ビジネスコンテストの資料作成は、私がメインで行おうと思っていた。というのも、ほかの3人のメンバーは全員京大生で、締め切り間近の11月末には学園祭で忙しいと思われたからである。
前回のブログにもあったように、私はプレゼンテーション用のスライドを、Tの協力をちょこちょこ得ながら作り上げていた。
だが、自分だけではわからないところもある。
ここはどうしたらいいかな?、とか、これについてはどう思う?、とか、このスライドのフィードバックくれる?、とか、私はそんな質問を、ちょこちょこグループラインに投げていた。

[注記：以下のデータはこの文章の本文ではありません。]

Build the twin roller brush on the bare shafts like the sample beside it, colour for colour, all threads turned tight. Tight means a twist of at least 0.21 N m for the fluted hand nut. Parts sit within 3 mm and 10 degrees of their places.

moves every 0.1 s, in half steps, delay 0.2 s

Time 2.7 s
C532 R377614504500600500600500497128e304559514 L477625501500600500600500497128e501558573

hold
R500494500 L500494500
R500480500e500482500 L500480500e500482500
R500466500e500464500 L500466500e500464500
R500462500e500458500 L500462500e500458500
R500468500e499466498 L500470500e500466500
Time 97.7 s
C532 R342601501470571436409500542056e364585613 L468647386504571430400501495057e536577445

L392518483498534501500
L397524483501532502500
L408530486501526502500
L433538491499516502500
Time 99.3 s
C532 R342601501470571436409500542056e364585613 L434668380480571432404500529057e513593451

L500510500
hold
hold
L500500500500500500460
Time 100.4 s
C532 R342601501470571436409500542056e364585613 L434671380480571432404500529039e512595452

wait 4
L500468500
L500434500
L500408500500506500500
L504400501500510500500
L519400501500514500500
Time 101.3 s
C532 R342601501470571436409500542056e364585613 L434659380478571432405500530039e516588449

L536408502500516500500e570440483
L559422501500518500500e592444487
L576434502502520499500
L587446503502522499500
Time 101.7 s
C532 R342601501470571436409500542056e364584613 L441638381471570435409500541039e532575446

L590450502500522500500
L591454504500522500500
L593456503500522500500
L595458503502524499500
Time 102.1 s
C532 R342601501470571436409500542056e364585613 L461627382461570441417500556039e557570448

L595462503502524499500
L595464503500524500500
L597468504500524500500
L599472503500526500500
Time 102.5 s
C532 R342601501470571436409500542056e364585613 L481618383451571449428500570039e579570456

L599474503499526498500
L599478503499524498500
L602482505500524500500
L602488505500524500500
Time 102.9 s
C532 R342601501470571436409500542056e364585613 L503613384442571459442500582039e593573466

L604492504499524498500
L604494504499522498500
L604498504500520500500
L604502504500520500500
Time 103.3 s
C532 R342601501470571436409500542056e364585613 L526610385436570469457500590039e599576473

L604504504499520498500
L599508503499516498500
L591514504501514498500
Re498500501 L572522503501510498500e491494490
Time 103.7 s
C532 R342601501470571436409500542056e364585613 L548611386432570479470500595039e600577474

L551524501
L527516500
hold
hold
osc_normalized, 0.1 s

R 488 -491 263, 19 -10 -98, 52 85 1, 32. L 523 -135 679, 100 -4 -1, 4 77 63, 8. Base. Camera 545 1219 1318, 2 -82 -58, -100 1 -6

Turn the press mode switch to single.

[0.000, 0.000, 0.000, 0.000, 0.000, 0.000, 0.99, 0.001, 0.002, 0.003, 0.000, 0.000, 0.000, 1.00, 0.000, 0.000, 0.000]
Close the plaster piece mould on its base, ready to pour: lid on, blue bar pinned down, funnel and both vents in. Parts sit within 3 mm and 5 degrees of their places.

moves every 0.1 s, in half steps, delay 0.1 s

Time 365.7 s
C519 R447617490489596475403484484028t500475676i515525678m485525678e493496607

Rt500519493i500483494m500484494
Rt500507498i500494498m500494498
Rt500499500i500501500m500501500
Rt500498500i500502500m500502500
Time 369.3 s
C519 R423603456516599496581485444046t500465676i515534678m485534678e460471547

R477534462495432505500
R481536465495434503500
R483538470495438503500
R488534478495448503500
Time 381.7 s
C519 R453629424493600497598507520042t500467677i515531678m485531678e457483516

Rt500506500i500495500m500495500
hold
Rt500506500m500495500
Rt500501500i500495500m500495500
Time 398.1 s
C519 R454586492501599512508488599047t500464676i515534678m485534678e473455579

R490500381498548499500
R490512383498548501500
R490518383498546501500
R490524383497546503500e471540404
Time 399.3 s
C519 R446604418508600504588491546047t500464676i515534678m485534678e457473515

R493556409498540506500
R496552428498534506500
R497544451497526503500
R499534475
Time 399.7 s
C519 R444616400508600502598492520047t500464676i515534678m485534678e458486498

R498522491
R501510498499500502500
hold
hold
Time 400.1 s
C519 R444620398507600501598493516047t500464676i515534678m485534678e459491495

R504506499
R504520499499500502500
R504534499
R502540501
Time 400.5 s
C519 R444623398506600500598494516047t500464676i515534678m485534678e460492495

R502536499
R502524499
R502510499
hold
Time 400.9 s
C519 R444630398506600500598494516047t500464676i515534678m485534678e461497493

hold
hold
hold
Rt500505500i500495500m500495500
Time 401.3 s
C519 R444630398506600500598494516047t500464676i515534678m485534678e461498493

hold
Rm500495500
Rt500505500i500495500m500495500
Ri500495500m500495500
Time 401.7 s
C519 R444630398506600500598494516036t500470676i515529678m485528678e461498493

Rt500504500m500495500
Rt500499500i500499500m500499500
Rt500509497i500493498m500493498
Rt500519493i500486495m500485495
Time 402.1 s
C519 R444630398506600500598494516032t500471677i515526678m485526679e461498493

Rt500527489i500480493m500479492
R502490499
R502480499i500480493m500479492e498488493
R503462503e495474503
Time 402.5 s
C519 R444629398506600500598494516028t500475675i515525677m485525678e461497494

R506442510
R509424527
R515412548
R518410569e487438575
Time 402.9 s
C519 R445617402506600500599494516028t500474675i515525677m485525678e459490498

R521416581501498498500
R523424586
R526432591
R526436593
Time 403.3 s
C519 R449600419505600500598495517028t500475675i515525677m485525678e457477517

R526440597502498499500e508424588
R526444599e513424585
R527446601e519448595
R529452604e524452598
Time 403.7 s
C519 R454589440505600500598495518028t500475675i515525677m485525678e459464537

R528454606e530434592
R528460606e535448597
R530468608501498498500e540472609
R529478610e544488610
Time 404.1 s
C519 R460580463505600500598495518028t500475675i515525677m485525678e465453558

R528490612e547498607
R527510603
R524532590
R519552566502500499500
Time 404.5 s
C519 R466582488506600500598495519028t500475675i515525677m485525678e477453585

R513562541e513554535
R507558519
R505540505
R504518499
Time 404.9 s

しかし、Tが個人チャットでコメントしてくれたり、私の作業に関してありがとうと言ってくれたりする以外、なにも反応がない。
既読だけがついていく。
挙句の果てには、私の質問やスライドに対して大したコメントも得られないまま10日ほどが経った。
私が丁寧にまとめた資料をラインに貼って意見を求めたとき、メンバーからは「すごい」という一言だけで、何のコメントもなかった。
私はブチ切れてしまった。
不満をグループ全体に言える勇気がなかったため、私は怒りを全てTにぶちまけてしまった。何でみんな何も言わないんだ。そんなに忙しいのか。SNS上では楽しそうな生活をしているのに、たった数行のコメントを書く時間はないのか、と。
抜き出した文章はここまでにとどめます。